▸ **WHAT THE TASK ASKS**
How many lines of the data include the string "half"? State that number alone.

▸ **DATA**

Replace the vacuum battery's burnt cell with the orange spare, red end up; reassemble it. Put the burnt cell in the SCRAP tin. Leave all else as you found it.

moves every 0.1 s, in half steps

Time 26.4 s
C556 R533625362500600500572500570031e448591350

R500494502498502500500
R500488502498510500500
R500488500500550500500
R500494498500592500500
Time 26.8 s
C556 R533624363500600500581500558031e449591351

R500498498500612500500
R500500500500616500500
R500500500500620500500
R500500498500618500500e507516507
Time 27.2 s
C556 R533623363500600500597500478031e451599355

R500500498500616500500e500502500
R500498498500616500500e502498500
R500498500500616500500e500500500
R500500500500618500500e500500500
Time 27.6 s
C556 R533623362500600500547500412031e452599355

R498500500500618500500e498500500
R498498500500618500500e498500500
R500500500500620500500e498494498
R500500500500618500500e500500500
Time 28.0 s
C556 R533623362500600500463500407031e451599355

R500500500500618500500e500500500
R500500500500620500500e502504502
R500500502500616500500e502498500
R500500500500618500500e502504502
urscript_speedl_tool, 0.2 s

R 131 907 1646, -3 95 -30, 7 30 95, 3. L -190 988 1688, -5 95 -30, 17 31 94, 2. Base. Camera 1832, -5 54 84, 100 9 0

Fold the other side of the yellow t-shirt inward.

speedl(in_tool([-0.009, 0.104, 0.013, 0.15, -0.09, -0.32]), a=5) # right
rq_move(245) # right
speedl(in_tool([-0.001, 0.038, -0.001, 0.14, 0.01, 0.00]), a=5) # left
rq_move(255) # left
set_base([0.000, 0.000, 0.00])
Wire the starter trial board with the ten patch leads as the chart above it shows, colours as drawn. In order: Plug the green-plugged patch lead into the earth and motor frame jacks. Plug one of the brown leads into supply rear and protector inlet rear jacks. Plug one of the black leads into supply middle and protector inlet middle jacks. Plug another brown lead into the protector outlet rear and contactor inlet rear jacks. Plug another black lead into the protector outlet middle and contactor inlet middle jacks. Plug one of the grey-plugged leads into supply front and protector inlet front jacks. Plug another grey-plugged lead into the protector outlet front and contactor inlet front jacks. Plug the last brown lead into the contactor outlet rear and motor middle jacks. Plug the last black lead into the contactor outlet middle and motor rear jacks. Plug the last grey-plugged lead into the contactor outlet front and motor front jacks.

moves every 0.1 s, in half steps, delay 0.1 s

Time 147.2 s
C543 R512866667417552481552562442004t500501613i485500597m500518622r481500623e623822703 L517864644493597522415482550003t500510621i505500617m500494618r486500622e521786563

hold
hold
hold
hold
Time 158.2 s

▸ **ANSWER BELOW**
2